Eklem ağrılarını dindirir: Vücudun yüzde 70'i sudan oluşuyor. Eklem aralıklarında kayganlığı sağlayan sıvı bileşeninde de su bulunuyor. Su içilmediğinde bu sıvı azalıyor. Bu da eklem ağrılarına, kalıcı eklem bozuklukları neden oluyor.
Zihni açar: Beyin, diğer organlar gibi sağlıklı çalışmak için suya ihtiyaç duyuyor. Uzamış susuzlukta unutkanlık, dikkat eksikliği, uyku hali, algıda ve hareketlerde azalma, sinirlilik oluyor.
Cildi yeniler: Su yetersiz alındığında cilt kuruyor. Esnekliğini kaybediyor. Ciltte çatlama ve kanamalar görülebiliyor.
Stresle savaşır: Beynimizin yüzde 85'i sudan oluşuyor. Vücut yeteri kadar besin ve su almadığında kişide stres oluşuyor.
Kabızlığı engeller: Yetersiz su tüketimi, sindirim sisteminin daha az çalışmasına ve kabızlığa yol açıyor. Kabızlık ve hazımsızlığı önlemek için mutlaka su içmek gerekiyor.
Karaciğer korur: Karaciğer ve böbrekler toksik maddelerin vücuttan atılmasını sağlıyor. Yeterince su içilmezse toksinler vücuttan atılamıyor. Minerallerin birikimi ile böbrek taşı oluşumu, toksinlerin karaciğerde birikimi ile de hepatitler ve karaciğer hasarı meydana geliyor.
Kalbi besler: Kanın büyük bir kısmı sudan oluşuyor. Su tüketimi yetersiz olursa kan hacmi azalıyor. Tansiyon düşüyor ve bayılmalar görülüyor. Beyin damarları ve kalp koroner damarları gibi ince damarlarda tıkanmalara neden olarak kalp krizi ve felce neden oluyor Sağlıklı bir kalbe sahip olmak için mutlaka su içmek gerekiyor.

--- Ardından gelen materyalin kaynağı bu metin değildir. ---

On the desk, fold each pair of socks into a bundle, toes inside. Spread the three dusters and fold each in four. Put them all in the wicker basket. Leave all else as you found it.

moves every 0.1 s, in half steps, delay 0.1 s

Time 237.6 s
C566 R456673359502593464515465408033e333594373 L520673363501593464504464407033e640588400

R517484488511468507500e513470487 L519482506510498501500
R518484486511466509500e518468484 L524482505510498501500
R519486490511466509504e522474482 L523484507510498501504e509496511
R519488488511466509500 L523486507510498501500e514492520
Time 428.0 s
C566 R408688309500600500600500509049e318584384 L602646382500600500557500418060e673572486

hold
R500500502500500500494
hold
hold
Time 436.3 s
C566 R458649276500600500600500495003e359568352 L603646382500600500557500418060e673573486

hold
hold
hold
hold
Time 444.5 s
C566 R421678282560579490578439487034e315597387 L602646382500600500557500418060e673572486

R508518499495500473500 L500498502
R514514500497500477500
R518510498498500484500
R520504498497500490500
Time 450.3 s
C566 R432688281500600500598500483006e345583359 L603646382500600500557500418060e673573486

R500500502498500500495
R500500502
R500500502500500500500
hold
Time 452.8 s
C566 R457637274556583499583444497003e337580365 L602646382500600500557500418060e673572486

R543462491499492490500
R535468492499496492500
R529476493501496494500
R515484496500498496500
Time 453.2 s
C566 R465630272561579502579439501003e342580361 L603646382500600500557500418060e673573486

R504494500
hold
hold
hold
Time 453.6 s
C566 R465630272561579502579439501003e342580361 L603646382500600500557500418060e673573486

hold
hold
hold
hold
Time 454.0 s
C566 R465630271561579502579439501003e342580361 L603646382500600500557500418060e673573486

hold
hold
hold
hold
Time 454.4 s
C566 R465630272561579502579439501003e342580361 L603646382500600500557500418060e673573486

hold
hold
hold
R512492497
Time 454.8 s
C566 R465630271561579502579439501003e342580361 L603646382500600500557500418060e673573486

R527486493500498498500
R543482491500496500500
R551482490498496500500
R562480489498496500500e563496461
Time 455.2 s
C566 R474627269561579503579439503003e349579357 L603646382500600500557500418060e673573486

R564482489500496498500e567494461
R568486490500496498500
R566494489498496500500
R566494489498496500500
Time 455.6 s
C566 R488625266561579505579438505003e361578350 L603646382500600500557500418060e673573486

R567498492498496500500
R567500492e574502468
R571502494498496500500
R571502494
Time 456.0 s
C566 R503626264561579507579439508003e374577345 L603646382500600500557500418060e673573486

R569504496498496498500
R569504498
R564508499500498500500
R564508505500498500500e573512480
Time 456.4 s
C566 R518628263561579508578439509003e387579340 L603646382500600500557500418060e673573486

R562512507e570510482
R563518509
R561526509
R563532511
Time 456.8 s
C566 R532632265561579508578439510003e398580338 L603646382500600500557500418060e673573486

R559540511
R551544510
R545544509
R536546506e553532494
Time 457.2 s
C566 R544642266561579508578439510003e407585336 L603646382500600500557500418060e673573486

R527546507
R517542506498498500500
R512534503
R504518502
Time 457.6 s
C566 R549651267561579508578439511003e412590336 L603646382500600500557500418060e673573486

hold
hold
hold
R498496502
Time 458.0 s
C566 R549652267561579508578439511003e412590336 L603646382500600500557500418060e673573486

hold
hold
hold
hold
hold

Reflüyü önler: Reflü ve gastrit kişinin yaşam kalitesini düşürüyor. Tedavi edilmediğinde kansere bile neden oluyor. Su içmek, midenin asit salgısının mide ve yemek borusu duvarına zarar vermesini önlüyor.
NE KADARI YETERLİ?
DR. Didem Altay Gazi, her gün vücuttan idrarla ortalama 2 bin 500 ml su kaybedildiğini belirtiyor. Bu kaybın önlenebilmesi için günde 2-3 litre su tüketilmesi gerektiğine dikkat çekiyor.